Like with fundamental terrain itself, the thing that dictates how deep dirt/sand/etc. generates at a given position is indeed also controlled by a noise generator. While I haven't seen these at all in vanilla or minor modifications, CubicWorldGen's implementation of this can absolutely be broken like the others.

This requires directly changing the preset text as the setting we're after has no slider. Our target variable is cubicgen:biome_fill_noise_freq near the bottom. By default, this is set to a value that would result in it first generating at 34,359,738,368 blocks out, which is currently inaccessible as no known mods allow terrain generation at this distance, so the value will need to be increased to have it overflow within achievable bounds. To have it break at normal Far Lands distance, set it to 21.38787509 (preferably moving the Far Lands to generate farther away for convenience). Multiplying the frequency setting with the position the overflow starts at will always yield 268435456.

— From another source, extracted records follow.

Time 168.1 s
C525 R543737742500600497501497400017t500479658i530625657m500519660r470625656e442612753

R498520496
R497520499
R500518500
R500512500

Here are examples of the overflowing in action: 2021-01-25_06 18 40 2021-01-25_06 22 52 2021-01-25_06 26 03

A notable thing about these far lands is the gravel that generates everywhere as a result. This must correspond to the noise generator hitting 0 or negative values. This also is therefore implied to happen in vanilla generation, as sufficiently deep bodies of water have gravel at the bottom. Indeed, the Far Lands that generate as a result will clearly affect oceans, resulting in dirt and disks generating on ocean floors like with beta 1.8-1.6.4: 2021-01-25_06 22 12

Digging underneath the lines will result in the non-gravel lines going very deep into the stone below. Hacking the mod to remove the limitations on this noise generator's accepted values (its corresponding setting in CubicWorldGen does not appear to be functional) results in these lines going infinitely deep down.

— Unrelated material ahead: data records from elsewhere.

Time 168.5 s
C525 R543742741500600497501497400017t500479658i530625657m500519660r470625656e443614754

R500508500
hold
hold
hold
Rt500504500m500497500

It's important to note, though, that CubicWorldGen isn't actually modifying vanilla terrain generation, but rather has its own recreation of vanilla world generation settings which it allows users to customize. As such, this soil depth noise must break differently from what vanilla's would be expected to. Notably vanilla uses simplex noise for soil depth, whereas CubicWorldGen employs usual perlin noise for this purpose. I have no knowledge of how simplex noise overflows as there are no other noise generators that use it that I can easily overflow.

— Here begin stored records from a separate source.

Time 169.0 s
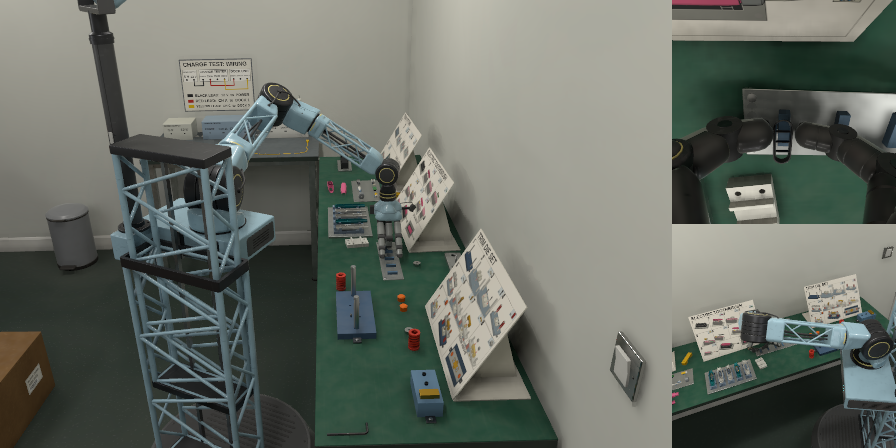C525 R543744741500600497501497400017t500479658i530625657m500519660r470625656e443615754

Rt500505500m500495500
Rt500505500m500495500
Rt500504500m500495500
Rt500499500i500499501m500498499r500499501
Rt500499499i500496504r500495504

muzikbike commented 1 year ago

This is very much breakable in Beta 1.7.3 as well. In ChunkProviderGenerate, a bit above terrain shaping noises, there's the following line:

stoneNoise = field_908_o.generateNoiseOctaves(stoneNoise, i 16, j 16, 0.0D, 16, 16, 1, d 2D, d 2D, d * 2D);

By default, this would overflow out at 34,359,738,368 blocks. Let's instead crush things inwards a bit by changing the first two instances of d 2D to d 200000D - this should instead force an overflow at 343,597 blocks: 2023-03-13_08 00 28 2023-03-13_08 01 14 2023-03-13_08 01 42

As expected, we get long, one-dimensional lines of regions with deep soil alongside regions where the soil is incredibly deep, reaching all the way down to the bedrock layers. 2023-03-13_08 08 10

As this predates release 1.7's ocean generation changes, we have regions of exposed stone (the classic "basins") instead of gravel. Above the sea level, the topmost level is replaced with air, meaning that these areas are one block deeper than the surrounding terrain. Underwater, such regions are coplanar with the normal terrain.

The seed used here is 1.

This also exists in the Nether, in which it works much the same. For some reason, it still assumes that the sea level is 64 in the Nether, so when terrain dips below that after this overflows you'll be seeing a lot of misplaced lava. This remained an issue until release 1.16 or so.

allamassal commented 1 year ago

It seems that in newer versions, the biome fill noise far lands don't exist, and soil depth just becomes three blocks (4 if including the topmost block) everywhere after a certain point. This is because it was changed from Perlin to simplex noise (most likely in release 1.7).